NOT PRECEDENTIAL
UNITED STATES COURT OF APPEALS
FOR THE THIRD CIRCUIT
_________________
No. 19-2431
_________________
UNITED STATES OF AMERICA
v.
JUAN FREDY HERNANDEZ-ZOZAYA,
also known as Jose
also known as Cocho
also known as Pancito,
Appellant
_________________
Appeal from the United States District Court
for the District of New Jersey
(No. 2-15-cr-00080-001)
District Judge: Hon. Stanley R. Chesler
_________________
Submitted Under Third Circuit L.A.R. 34.1(a)
July 9, 2020
Before: McKEE, BIBAS, and FUENTES, Circuit Judges.
(Filed: September 10, 2020)
_________________
OPINION **
_________________
**
This disposition is not an opinion of the full Court and, pursuant to I.O.P. 5.7, does not
constitute binding precedent.
FUENTES, Circuit Judge.
Juan Fredy Hernandez-Zozaya appeals his conviction and sentence for two counts
of conspiracy for his role in managing multiple brothels across New Jersey. Zozaya was
sentenced to 78 months’ imprisonment. For the following reasons, we will affirm.
I. Background
In October 2018, Zozaya was charged with one count of conspiring to transport
individuals for purposes of prostitution, 1 and one count of conspiracy to harbor aliens for
financial gain. 2 Zozaya pleaded not guilty.
As alleged in the indictment, Zozaya operated a chain of brothels throughout New
Jersey, alongside his girlfriend, Elizabeth Rojas. The majority of women employed as
prostitutes were undocumented. Zozaya also hired undocumented individuals to work as
house-operators in charge of opening and closing the brothels, taking payment from
customers, and running errands for the prostitutes, and others to serve as lookouts to warn
of police activity.
During the course of a five-day trial, the Government presented the testimony of
three of Zozaya’s brothel workers.
One of those workers, Jose Hernandez-Moreno, described how he came to the
United States illegally and started working for Zozaya. Moreno informed Zozaya that he
was undocumented, but Zozaya never asked for “working papers” or processed tax forms
1
18 U.S.C. § 2421; 18 U.S.C. § 371.
2
8 U.S.C. §§ 1324(a)(1)(A)(iii), (A)(v)(I), (B)(i).
2
for Moreno’s employment. 3 Moreno also testified that Zozaya rented eight houses as
brothels under different names; made employment decisions, including pay; found
women to work as prostitutes; transported workers to and from bus and train stations; and
made rounds and daily calls to ensure operations were running smoothly, and to collect
cash payments from customers.
Two former prostitutes also testified and corroborated Moreno’s account of
brothel operations. Cristina Suerro Guerrero testified that she began working for Zozaya
sometime after arriving in the United States illegally from the Dominican Republic.

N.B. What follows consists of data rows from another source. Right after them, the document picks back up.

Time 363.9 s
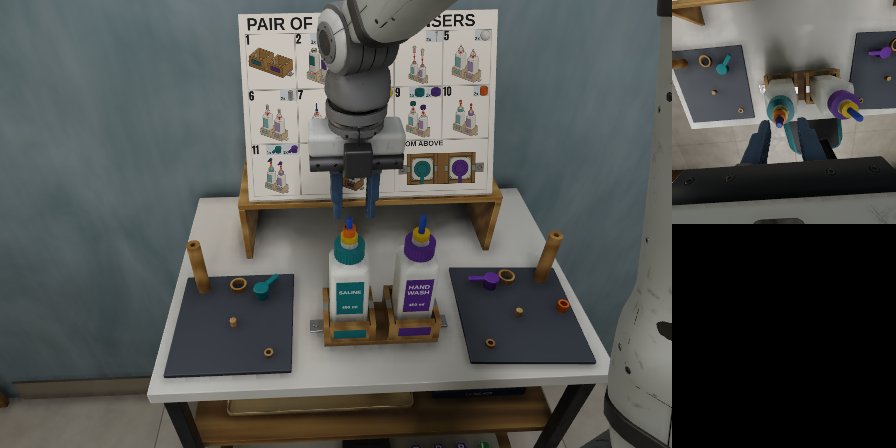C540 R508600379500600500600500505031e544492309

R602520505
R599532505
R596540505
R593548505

While working for Zozaya, Guerrero lived in Pennsylvania and New York, and traveled
to the brothels in New Jersey. On one occasion, Zozaya transported Guerrero from a
train station in Trenton to one of the brothels. Guerrero also explained that Zozaya knew
she lived out-of-state, and that he never asked for her “working papers” or identification,
never provided her with tax forms, and paid her in cash.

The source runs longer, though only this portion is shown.